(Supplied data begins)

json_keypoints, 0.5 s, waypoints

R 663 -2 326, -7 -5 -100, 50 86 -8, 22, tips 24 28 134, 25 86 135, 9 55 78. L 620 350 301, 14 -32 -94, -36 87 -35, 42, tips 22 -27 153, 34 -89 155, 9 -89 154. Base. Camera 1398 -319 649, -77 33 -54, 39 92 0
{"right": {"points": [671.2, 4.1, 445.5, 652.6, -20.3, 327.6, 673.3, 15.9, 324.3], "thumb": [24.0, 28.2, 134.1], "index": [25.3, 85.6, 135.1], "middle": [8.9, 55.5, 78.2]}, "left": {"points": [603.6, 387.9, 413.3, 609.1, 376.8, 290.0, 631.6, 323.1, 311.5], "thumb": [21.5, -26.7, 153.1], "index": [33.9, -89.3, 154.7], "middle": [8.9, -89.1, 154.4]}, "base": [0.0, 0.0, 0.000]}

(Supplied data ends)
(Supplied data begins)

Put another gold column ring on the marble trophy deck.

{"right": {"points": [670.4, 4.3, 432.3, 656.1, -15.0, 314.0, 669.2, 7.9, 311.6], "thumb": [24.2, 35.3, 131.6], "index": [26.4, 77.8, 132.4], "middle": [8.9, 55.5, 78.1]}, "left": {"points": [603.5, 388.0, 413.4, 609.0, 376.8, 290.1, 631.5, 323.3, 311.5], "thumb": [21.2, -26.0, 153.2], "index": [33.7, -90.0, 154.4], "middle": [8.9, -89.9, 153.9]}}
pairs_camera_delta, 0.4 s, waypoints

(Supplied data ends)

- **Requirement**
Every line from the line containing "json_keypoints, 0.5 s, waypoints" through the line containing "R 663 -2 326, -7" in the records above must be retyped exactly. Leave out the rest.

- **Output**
json_keypoints, 0.5 s, waypoints

R 663 -2 326, -7 -5 -100, 50 86 -8, 22, tips 24 28 134, 25 86 135, 9 55 78. L 620 350 301, 14 -32 -94, -36 87 -35, 42, tips 22 -27 153, 34 -89 155, 9 -89 154. Base. Camera 1398 -319 649, -77 33 -54, 39 92 0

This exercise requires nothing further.